Would that be cache/burst? Either way, I dont care.. its off topic, lol.
 
Last edited:
Am I missing something? I'm not sure what microprocessor architecture, be it x86, ARM or whatever, has to do with data throughput speeds...
 
Say on topic please!

We are talking about "Jim Keller" and his Ocean Cove project at Intel he leaving.

Talking about load times is a losing battle with technology changing rapidly over the next few years.

Both companies...have new sockets with higher bus speeds huge bandwidth increases with PCIe 5.0 coming. AMD AM5 and Intel H6 LGA 1700 sockets every thing is changing... PCIe 5.0, DDR5, USB4, technology's make all you guys load times irrelevant with the technology that "Jim Keller" was working on...
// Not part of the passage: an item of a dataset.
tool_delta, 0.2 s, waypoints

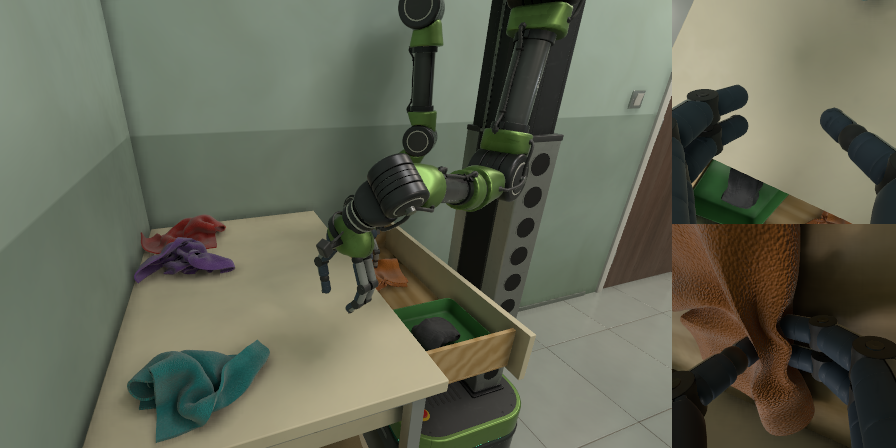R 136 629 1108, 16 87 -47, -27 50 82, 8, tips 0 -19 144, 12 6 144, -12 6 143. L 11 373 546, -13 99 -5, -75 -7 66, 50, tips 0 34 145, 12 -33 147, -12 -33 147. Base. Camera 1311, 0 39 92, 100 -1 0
This is near future stuff....Jim Keller Ocean cove is second generation big.Little...

Intel is moving to 16/32 Cores big.Little architecture and unifying mobile and desktop together under Alder Lake / Meteor Lake over the next few years. This is PCIe 4.0 to PCIe 5.0 and 10nm++ to 7nm+ on 16/32 Cores big.LITTLE

Jim Keller will get more famous once Ocean Cove technology gets in our hands. This is the technology that Jim Keller was working on at Intel.

Power efficiency, IPC increase, Bandwidth, Prices....all fixed with Meteor Lake.
 
Am I missing something? I'm not sure what microprocessor architecture, be it x86, ARM or whatever, has to do with data throughput speeds...
I think those are more related to storage than CPU??
 
One of the chips is so fast that accelerates as if 9 Zen 2 cores ! :eek:
You do realize this is an ASIC running hardware implementation of whichever compression they are using? It has little to do with the specific processor in the system.

Kraken compression range generally falls in the 2-7x range. basically there is a 3-4GB/s NVMe drive underneath and then there is a hardware compressor/decompressor on the machine side of things. I kind of wonder how long will it take for motherboard manufacturers and/or Intel/AMD to implement something similar if it proves useful to generic use cases. From the descriptions so far, both Sony's and Microsoft solutions seem to be heavily aimed towards texture compression.